RL with RoboCasa Benchmark#

This document provides a comprehensive guide for reinforcement learning training tasks using the RoboCasa environment in the RLinf framework. RoboCasa Kitchen focuses on manipulation tasks in kitchen environments, featuring diverse kitchen layouts, objects, and manipulation tasks.
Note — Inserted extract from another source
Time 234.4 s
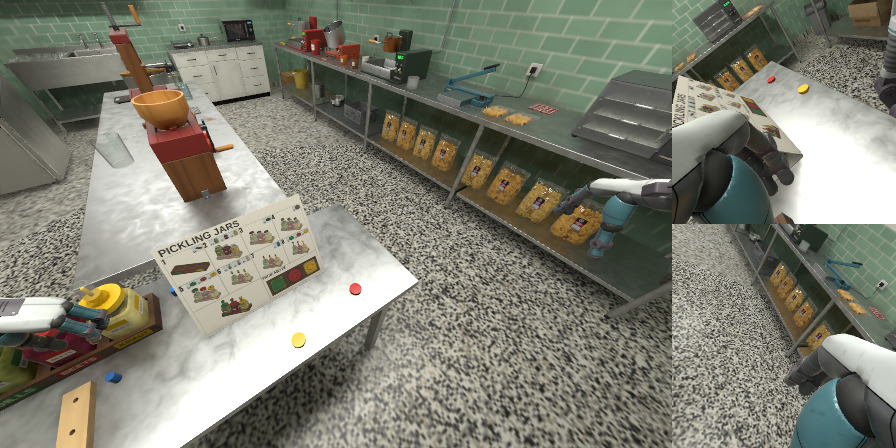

RoboCasa Kitchen combines realistic kitchen environments with diverse manipulation challenges, making it an ideal benchmark for developing generalizable robotic policies.

The main goal is to train vision-language-action models capable of performing the following tasks:

  1. Visual Understanding: Process RGB images from multiple camera viewpoints.

  2. Language Understanding: Interpret natural language task instructions.

  3. Manipulation Skills: Execute complex kitchen tasks such as pick-and-place, opening/closing doors, and appliance control.

Environment#

RoboCasa Simulation Platform

  • Environment: RoboCasa Kitchen simulation environment (built on robosuite)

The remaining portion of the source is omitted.